Zimbabwe charts way out of debt as Mnangagwa hosts conference
Zimbabwean President Emmerson Mnangagwa hosts a conference of creditors and finance executives on Monday to discuss ambitious goals to clear debt arrears and restructure $12.7 billion in external debt.

Zimbabwe's debt pile accounts for 81% of gross domestic product, and clearing it will be a tough challenge for a country that has faced numerous financial crises in recent decades from repeated bouts of hyperinflation to multiple attempts to launch new currency regimes.

The authorities have frequently blamed Western sanctions for the country's continued economic challenges.

"The issue of arrears is a major albatross around our neck," said Prosper Chitambara, a Harare-based independent economist.

Unlocking foreign funding

It will be a long road; for now, even money from the International Monetary Fund, the world's lender of last resort, is unavailable for Zimbabwe. But experts say paying off arrears is essential.

Zimbabwe aims to eventually tap international capital markets for the first time in more than two decades.

"Once the arrears are cleared it will be cheaper to borrow and easier to attract investment," Chitambara said.

Zimbabwe's President Emmerson Mnangagwa and the African Development Bank's (AfDB) president, Akinwumi Adesina, will attend the one-day meeting in Harare, along with creditors, development groups and private sector representatives.

Getting on track with bilateral creditors – and clearing arrears with the AfDB, the World Bank and the European Investment Bank – is necessary to unlock funding for Zimbabwe, once a regional breadbasket that now struggles to feed its own people.

Paying taken

The United Nations estimates 24 out of Africa's 35 low-income countries are at high risk of debt distress, and since 2020, Zambia and Chad have finalised debt reworks. Ghana is wrapping up its own debt rework and Ethiopia is in the midst of a restructuring.

But Zimbabwe is no ordinary default.
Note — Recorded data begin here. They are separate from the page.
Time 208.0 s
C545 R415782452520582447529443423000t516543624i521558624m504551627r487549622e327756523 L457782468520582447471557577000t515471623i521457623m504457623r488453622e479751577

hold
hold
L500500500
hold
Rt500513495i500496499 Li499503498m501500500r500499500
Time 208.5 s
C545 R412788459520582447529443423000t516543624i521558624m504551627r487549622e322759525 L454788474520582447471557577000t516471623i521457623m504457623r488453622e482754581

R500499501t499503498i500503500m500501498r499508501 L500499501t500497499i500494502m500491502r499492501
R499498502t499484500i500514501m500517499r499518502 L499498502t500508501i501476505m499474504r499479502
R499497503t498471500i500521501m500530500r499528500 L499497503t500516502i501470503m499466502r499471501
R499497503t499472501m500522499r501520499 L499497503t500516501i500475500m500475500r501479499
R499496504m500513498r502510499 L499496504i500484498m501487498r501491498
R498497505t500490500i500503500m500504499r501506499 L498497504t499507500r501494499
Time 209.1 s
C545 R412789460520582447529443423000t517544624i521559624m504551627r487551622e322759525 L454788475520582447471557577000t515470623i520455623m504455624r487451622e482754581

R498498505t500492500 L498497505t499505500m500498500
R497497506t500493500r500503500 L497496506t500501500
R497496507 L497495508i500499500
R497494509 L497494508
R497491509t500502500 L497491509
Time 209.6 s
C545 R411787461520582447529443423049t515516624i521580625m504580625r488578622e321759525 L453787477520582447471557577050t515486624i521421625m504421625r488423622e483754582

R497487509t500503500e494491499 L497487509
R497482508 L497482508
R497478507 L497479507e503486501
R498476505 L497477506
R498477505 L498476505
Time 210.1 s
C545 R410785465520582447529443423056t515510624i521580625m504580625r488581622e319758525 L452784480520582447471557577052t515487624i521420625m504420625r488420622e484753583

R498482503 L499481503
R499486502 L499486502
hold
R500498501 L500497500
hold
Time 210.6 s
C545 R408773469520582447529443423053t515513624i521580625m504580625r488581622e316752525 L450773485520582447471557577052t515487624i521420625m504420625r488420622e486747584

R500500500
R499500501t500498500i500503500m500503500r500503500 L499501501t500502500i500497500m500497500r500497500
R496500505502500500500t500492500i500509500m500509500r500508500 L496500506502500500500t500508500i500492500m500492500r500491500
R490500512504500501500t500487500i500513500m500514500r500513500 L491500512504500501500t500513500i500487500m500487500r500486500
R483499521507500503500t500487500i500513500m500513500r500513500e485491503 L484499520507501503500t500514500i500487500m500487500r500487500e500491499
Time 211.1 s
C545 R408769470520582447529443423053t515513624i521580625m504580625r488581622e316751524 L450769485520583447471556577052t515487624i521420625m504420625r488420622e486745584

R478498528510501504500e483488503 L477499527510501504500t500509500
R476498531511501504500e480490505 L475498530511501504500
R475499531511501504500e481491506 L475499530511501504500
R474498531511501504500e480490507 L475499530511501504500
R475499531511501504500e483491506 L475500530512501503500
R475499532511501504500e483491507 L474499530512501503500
While 45% of its burden is outstanding debt, the rest is arrears and penalties, according to a 2023 government presentation.

Finance Minister Mthuli Ncube said The Africa Legal Support, an AfDB facility, is paying for two firms - the Global Sovereign Advisory Company and law firm Kepler-Karst - to help advise the government.

Ncube said Zimbabwe has only been paying token amounts to debtors, including 16 bilateral creditors, but gave no further details.

The government aims to outline a "roadmap and way forward" by the end of the event.